My unique job over the last two years has presented me with the opportunity to sit in the kitchens of literally hundreds of people’s homes.  I’ve been in the kitchens of both wealthy families and the harshly disadvantaged and everyone in between.  I can tell so much about people by simply and discreetly perusing their kitchens, what they contain, and the condition they’re in.

The kitchen I was in today was small but very clean.  There were pictures, notes, and colored plastic letters all over the new, black refrigerator.  The electric range was also black and sat beside the fridge.  There were shiny, stainless steel pots and pans atop it ready for action.  Everything had been straightened and organized as if for an important guest.  This kitchen didn’t appear to produce large quantities of food but I can tell that very good things had been made there with love.  Someone had cleaned the floors and under and between the appliances.  On top of the cabinets decorative plates and figurines were arranged into little vignettes that seemed to tell the stories from the family’s past.

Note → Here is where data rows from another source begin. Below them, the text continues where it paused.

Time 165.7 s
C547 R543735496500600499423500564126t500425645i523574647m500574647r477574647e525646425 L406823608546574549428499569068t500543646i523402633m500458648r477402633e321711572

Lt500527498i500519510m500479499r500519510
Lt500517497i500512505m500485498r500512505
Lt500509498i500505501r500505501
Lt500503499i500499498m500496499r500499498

At this time last year I was regularly visiting the kitchen of a very poor single-mother.  The floor was wooden, and I don’t mean what most people do when they say wood floors, it was made of boards.  Unfinished, old, dirty planks covered with dog and cat urine and feces, some old and some new.  A 25 pound sack of Russet potatoes leaned against the wall and the sink was full of dirty, unmatched dishes.  The cabinets had no doors which at times would expose scenes such as a kitten sitting amongst the sparse cans and boxes of food eating from a mostly empty bag of chips.  The cupboards and walls had smears of filth and in the winter rats could be heard scurrying within the walls.  The mother would sit silently in the other room next to a half-empty, green aquarium with a lit cigarette, drifting in and out of consciousness and reading books that had been delivered by the county Bookmobile.  During the fall and spring my nose would burn from the animal odor, and in the winter the exhaust from the wood-burning heater masked the smell but would leave my clothes reeking of a campfire.  I would go there twice a week to teach her son, whom she kept home from school for no good reason except I think to keep her company.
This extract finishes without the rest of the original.